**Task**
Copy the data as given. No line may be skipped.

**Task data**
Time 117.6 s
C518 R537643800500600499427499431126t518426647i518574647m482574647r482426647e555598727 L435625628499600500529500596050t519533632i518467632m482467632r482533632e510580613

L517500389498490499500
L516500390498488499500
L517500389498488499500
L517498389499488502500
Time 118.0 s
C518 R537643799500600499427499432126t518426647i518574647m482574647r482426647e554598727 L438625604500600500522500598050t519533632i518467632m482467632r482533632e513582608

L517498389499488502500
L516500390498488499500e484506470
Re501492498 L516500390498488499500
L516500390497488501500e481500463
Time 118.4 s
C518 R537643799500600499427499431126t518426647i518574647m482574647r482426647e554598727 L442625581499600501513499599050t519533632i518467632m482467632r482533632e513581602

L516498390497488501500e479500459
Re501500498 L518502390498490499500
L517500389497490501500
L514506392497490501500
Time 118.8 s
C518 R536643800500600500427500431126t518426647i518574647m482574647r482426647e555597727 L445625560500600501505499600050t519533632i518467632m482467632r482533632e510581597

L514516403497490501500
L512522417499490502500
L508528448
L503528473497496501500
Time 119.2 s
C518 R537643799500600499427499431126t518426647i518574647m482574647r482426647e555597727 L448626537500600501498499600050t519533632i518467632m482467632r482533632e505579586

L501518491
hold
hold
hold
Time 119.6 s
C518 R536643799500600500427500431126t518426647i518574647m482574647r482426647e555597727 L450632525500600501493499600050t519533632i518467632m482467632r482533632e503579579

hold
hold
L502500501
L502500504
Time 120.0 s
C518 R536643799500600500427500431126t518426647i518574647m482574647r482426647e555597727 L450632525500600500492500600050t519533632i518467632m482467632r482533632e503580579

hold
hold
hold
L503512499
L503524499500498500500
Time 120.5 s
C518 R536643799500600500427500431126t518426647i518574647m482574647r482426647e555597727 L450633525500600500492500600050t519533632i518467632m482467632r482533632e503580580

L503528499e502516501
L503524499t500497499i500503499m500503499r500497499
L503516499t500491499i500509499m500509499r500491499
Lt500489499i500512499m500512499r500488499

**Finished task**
Time 117.6 s
C518 R537643800500600499427499431126t518426647i518574647m482574647r482426647e555598727 L435625628499600500529500596050t519533632i518467632m482467632r482533632e510580613

L517500389498490499500
L516500390498488499500
L517500389498488499500
L517498389499488502500
Time 118.0 s
C518 R537643799500600499427499432126t518426647i518574647m482574647r482426647e554598727 L438625604500600500522500598050t519533632i518467632m482467632r482533632e513582608

L517498389499488502500
L516500390498488499500e484506470
Re501492498 L516500390498488499500
L516500390497488501500e481500463
Time 118.4 s
C518 R537643799500600499427499431126t518426647i518574647m482574647r482426647e554598727 L442625581499600501513499599050t519533632i518467632m482467632r482533632e513581602

L516498390497488501500e479500459
Re501500498 L518502390498490499500
L517500389497490501500
L514506392497490501500
Time 118.8 s
C518 R536643800500600500427500431126t518426647i518574647m482574647r482426647e555597727 L445625560500600501505499600050t519533632i518467632m482467632r482533632e510581597

L514516403497490501500
L512522417499490502500
L508528448
L503528473497496501500
Time 119.2 s
C518 R537643799500600499427499431126t518426647i518574647m482574647r482426647e555597727 L448626537500600501498499600050t519533632i518467632m482467632r482533632e505579586

L501518491
hold
hold
hold
Time 119.6 s
C518 R536643799500600500427500431126t518426647i518574647m482574647r482426647e555597727 L450632525500600501493499600050t519533632i518467632m482467632r482533632e503579579

hold
hold
L502500501
L502500504
Time 120.0 s
C518 R536643799500600500427500431126t518426647i518574647m482574647r482426647e555597727 L450632525500600500492500600050t519533632i518467632m482467632r482533632e503580579

hold
hold
hold
L503512499
L503524499500498500500
Time 120.5 s
C518 R536643799500600500427500431126t518426647i518574647m482574647r482426647e555597727 L450633525500600500492500600050t519533632i518467632m482467632r482533632e503580580

L503528499e502516501
L503524499t500497499i500503499m500503499r500497499
L503516499t500491499i500509499m500509499r500491499
Lt500489499i500512499m500512499r500488499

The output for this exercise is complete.